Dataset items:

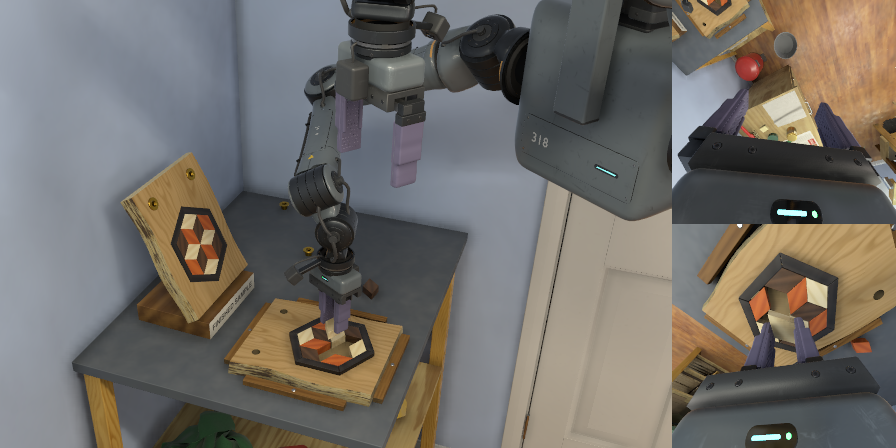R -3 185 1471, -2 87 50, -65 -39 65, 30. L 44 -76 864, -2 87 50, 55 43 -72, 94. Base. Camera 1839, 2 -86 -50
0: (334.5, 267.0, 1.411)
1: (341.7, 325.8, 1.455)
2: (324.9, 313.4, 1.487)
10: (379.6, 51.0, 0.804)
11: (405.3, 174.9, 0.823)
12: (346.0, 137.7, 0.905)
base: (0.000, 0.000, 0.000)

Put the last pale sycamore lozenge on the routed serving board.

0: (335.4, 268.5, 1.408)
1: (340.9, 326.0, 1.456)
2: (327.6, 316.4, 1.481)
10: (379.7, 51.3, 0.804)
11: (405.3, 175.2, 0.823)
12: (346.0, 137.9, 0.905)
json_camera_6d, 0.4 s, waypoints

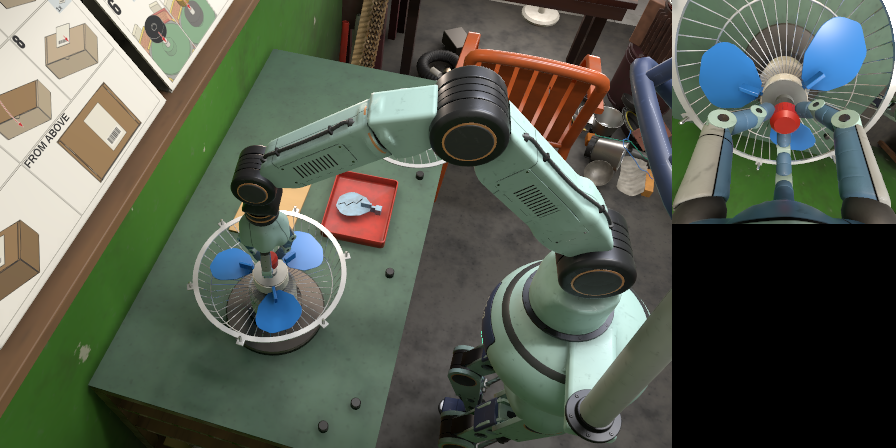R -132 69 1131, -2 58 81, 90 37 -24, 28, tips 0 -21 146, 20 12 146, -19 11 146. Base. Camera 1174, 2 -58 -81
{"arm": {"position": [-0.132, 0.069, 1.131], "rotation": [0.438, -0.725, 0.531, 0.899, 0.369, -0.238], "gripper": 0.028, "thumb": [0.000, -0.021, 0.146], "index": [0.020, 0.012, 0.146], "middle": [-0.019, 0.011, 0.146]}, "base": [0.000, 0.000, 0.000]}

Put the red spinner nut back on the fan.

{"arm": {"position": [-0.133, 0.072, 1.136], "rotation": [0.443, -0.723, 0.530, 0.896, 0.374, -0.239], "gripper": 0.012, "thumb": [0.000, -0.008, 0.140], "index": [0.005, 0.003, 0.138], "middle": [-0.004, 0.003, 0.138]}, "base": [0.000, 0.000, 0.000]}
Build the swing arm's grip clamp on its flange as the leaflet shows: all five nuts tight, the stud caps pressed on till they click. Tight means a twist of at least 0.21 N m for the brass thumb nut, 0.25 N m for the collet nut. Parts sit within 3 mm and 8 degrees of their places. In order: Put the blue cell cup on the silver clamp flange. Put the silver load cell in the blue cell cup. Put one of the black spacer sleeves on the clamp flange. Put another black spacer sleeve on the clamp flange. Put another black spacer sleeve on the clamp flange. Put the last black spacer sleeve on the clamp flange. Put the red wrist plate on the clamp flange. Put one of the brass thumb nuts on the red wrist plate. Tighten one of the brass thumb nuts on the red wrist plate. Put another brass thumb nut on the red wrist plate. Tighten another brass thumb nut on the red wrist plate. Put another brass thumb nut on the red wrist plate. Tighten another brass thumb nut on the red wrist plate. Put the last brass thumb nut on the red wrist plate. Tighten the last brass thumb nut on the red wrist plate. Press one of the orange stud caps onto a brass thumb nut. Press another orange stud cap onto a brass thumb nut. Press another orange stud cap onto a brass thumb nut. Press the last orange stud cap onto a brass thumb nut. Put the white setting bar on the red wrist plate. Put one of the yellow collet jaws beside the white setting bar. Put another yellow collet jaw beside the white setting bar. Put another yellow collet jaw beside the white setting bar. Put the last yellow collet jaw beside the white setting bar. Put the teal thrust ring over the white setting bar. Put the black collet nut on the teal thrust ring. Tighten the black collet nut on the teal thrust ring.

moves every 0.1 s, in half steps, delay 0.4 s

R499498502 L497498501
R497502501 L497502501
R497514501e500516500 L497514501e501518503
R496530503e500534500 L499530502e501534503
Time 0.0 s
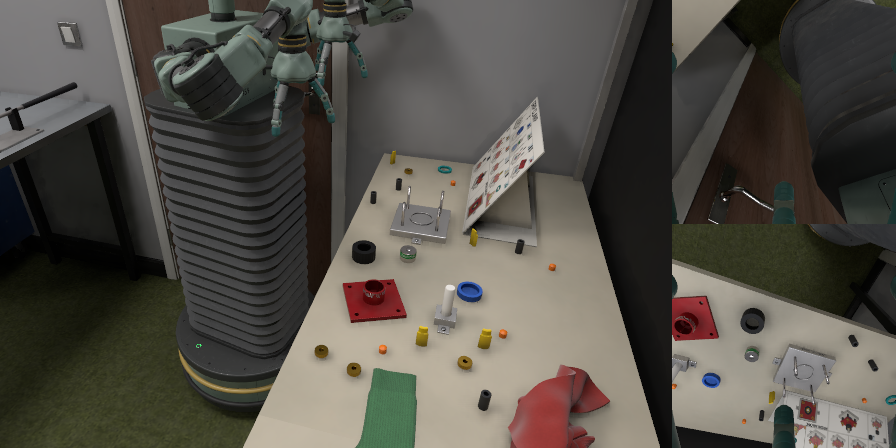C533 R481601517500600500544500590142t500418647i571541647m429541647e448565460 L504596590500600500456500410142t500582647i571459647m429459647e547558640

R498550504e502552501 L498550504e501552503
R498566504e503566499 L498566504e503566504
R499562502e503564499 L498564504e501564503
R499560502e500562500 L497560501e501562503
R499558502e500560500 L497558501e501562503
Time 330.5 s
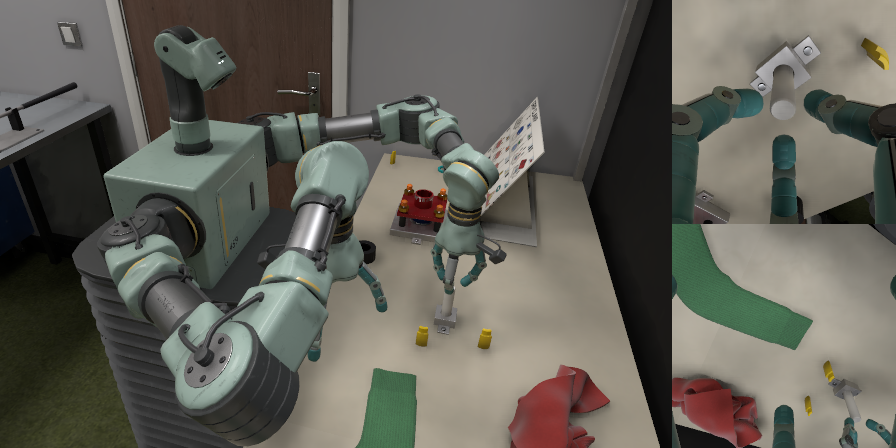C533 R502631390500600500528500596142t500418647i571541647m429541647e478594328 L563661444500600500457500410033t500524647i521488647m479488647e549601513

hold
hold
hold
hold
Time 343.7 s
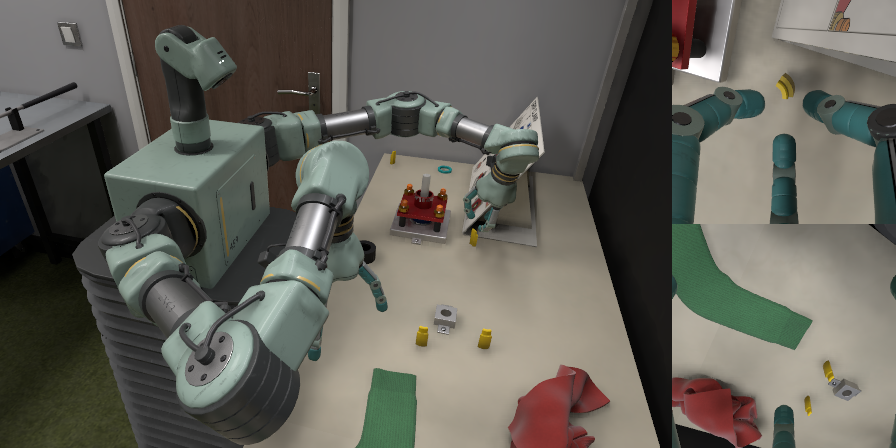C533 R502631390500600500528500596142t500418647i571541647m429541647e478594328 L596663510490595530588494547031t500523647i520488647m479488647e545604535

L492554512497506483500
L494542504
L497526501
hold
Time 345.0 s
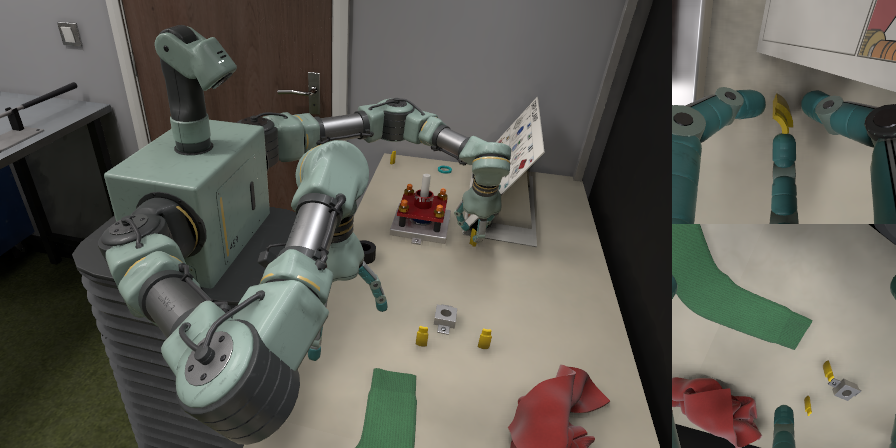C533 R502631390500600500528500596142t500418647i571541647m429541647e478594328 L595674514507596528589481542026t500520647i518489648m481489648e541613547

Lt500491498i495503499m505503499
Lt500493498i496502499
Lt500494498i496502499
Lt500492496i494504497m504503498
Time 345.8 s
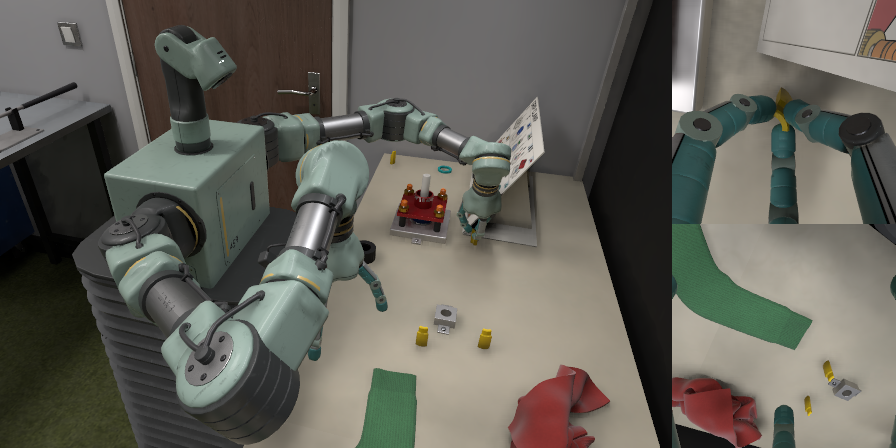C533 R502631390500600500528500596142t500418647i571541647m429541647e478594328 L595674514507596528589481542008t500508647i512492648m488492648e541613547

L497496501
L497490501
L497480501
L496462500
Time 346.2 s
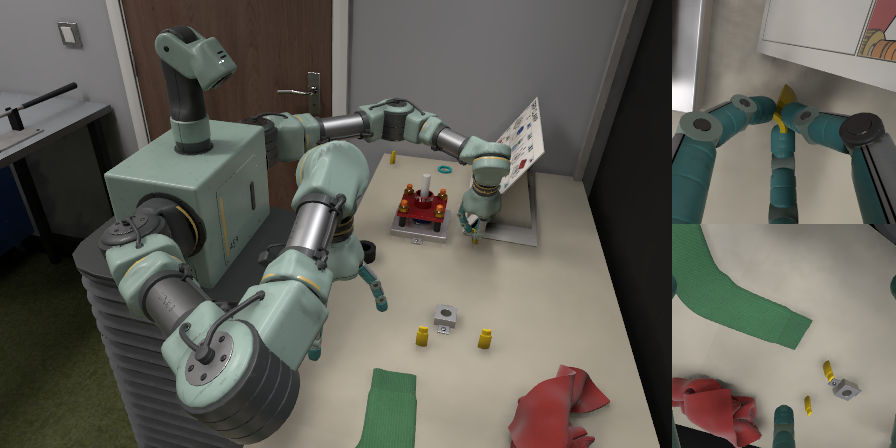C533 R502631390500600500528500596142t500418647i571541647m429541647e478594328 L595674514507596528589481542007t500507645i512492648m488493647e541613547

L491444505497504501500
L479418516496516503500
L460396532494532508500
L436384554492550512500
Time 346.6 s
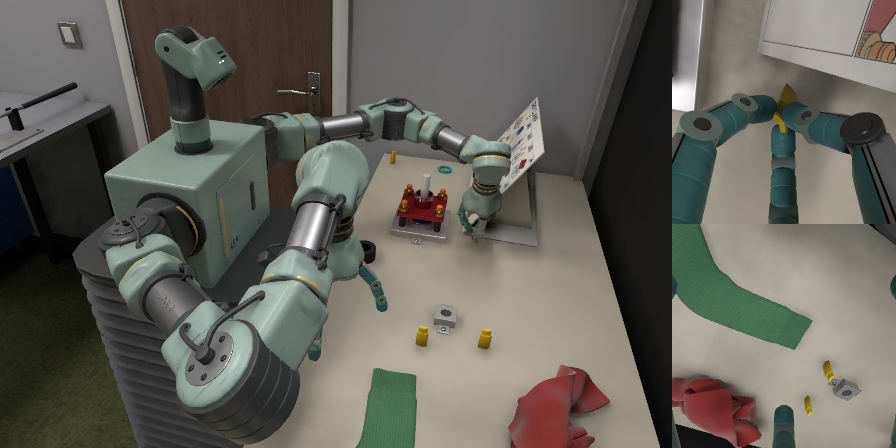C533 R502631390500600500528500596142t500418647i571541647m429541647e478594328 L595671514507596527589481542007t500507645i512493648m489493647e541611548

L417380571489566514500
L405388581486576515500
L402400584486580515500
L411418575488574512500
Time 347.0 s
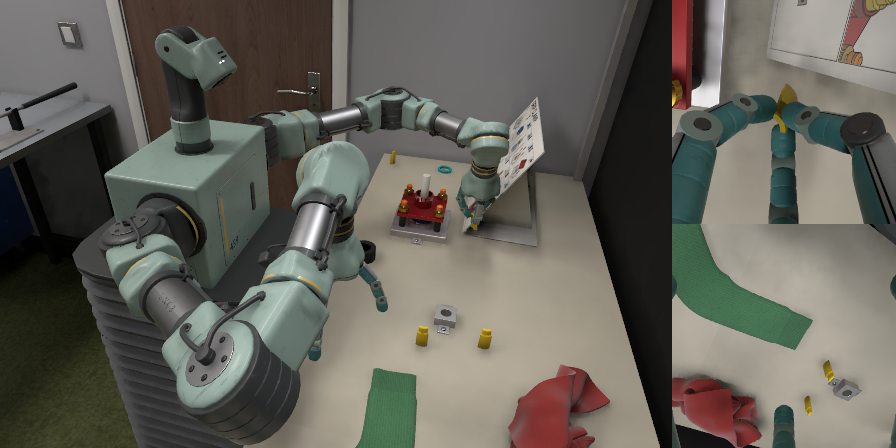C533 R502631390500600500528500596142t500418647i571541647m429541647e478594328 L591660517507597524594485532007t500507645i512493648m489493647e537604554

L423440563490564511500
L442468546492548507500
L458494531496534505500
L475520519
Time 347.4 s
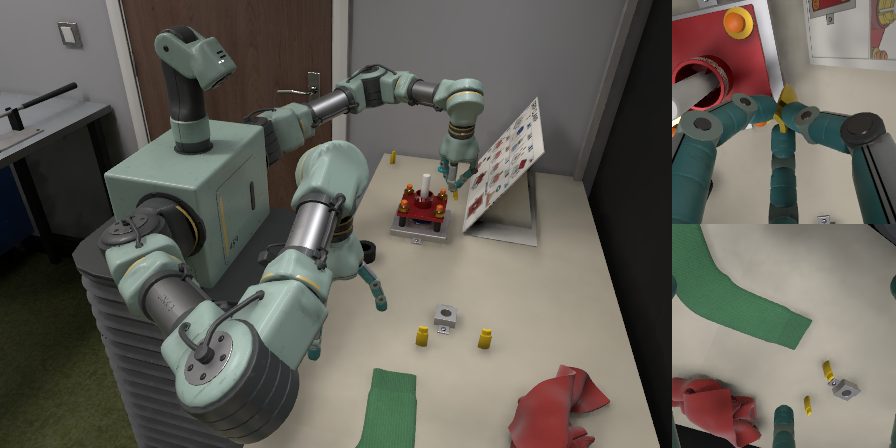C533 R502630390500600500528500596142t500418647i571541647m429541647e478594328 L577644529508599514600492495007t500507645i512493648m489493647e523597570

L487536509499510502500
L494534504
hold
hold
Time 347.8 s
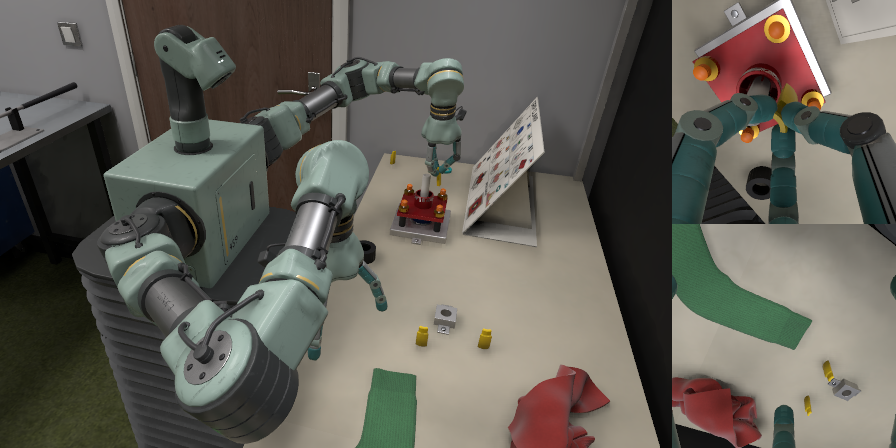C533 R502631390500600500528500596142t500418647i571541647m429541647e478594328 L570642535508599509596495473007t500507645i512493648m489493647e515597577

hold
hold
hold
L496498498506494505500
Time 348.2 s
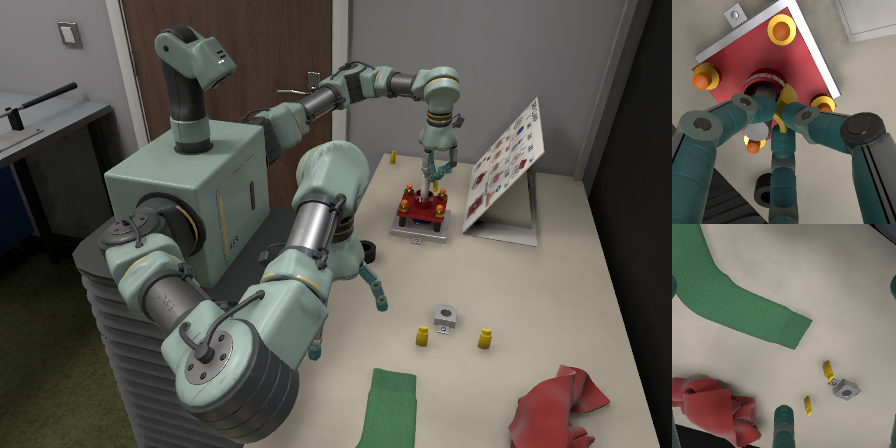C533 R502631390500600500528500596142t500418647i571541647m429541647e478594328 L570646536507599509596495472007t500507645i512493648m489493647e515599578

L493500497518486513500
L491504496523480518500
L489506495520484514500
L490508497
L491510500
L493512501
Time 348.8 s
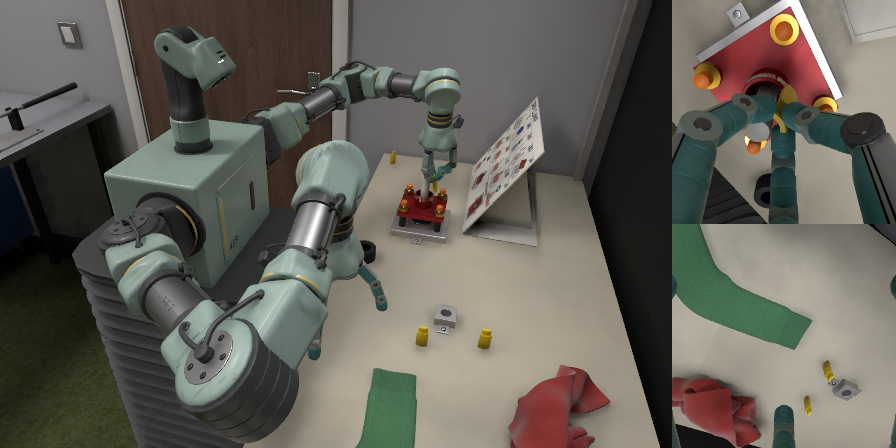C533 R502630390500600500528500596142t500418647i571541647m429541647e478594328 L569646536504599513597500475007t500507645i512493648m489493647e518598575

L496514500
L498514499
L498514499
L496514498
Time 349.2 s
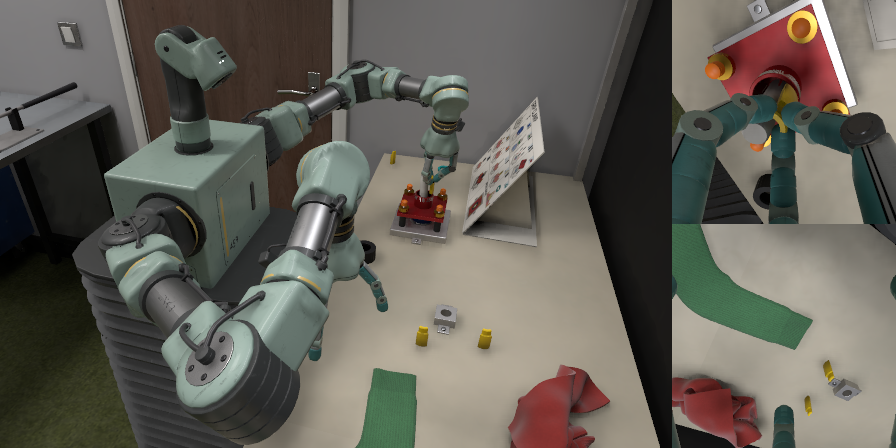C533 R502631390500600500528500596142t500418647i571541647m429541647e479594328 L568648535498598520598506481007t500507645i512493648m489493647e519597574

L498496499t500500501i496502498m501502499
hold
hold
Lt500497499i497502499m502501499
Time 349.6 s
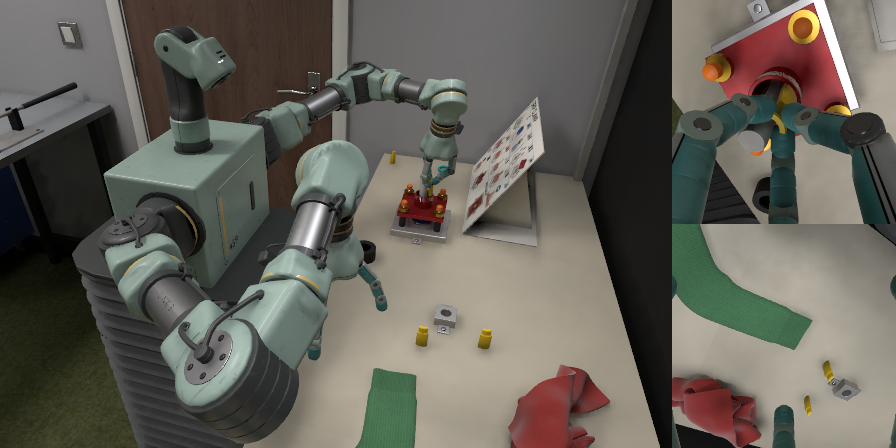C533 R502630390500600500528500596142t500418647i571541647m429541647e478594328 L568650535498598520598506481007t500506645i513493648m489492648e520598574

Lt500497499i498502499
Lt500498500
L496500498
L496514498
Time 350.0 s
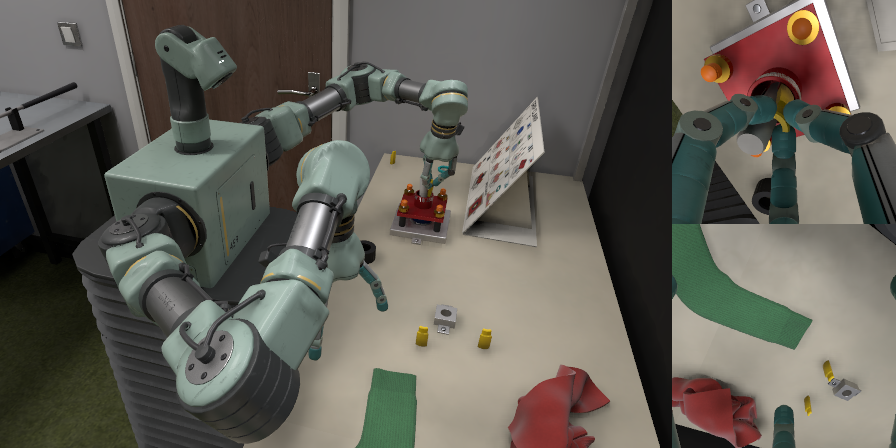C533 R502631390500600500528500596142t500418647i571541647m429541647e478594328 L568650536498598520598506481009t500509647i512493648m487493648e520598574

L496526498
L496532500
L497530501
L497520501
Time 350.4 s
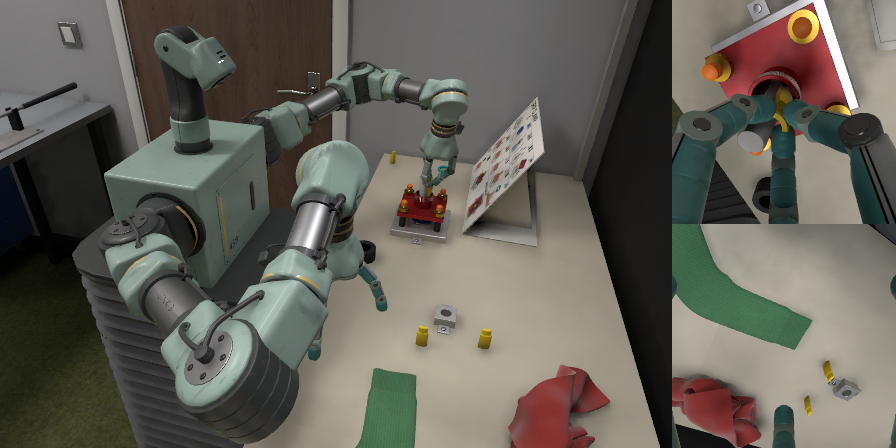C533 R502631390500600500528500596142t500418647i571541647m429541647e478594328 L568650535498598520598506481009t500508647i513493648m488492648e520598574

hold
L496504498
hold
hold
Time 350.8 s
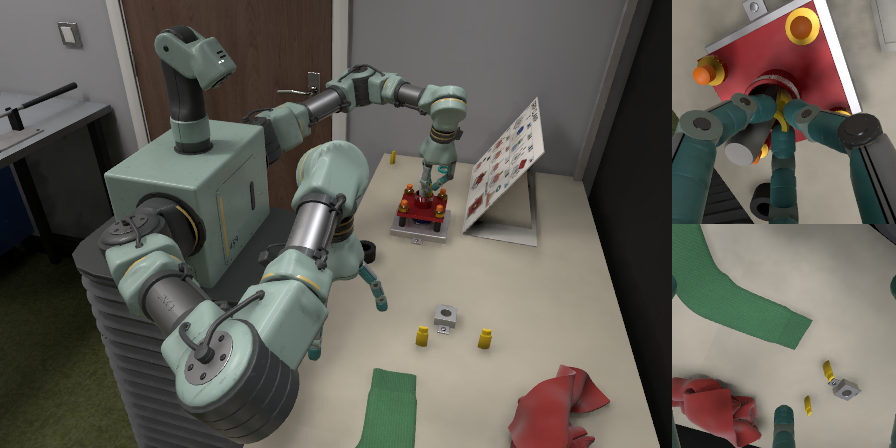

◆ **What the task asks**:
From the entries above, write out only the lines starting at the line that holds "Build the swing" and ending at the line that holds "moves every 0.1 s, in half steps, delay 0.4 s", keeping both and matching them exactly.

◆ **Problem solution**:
Build the swing arm's grip clamp on its flange as the leaflet shows: all five nuts tight, the stud caps pressed on till they click. Tight means a twist of at least 0.21 N m for the brass thumb nut, 0.25 N m for the collet nut. Parts sit within 3 mm and 8 degrees of their places. In order: Put the blue cell cup on the silver clamp flange. Put the silver load cell in the blue cell cup. Put one of the black spacer sleeves on the clamp flange. Put another black spacer sleeve on the clamp flange. Put another black spacer sleeve on the clamp flange. Put the last black spacer sleeve on the clamp flange. Put the red wrist plate on the clamp flange. Put one of the brass thumb nuts on the red wrist plate. Tighten one of the brass thumb nuts on the red wrist plate. Put another brass thumb nut on the red wrist plate. Tighten another brass thumb nut on the red wrist plate. Put another brass thumb nut on the red wrist plate. Tighten another brass thumb nut on the red wrist plate. Put the last brass thumb nut on the red wrist plate. Tighten the last brass thumb nut on the red wrist plate. Press one of the orange stud caps onto a brass thumb nut. Press another orange stud cap onto a brass thumb nut. Press another orange stud cap onto a brass thumb nut. Press the last orange stud cap onto a brass thumb nut. Put the white setting bar on the red wrist plate. Put one of the yellow collet jaws beside the white setting bar. Put another yellow collet jaw beside the white setting bar. Put another yellow collet jaw beside the white setting bar. Put the last yellow collet jaw beside the white setting bar. Put the teal thrust ring over the white setting bar. Put the black collet nut on the teal thrust ring. Tighten the black collet nut on the teal thrust ring.

moves every 0.1 s, in half steps, delay 0.4 s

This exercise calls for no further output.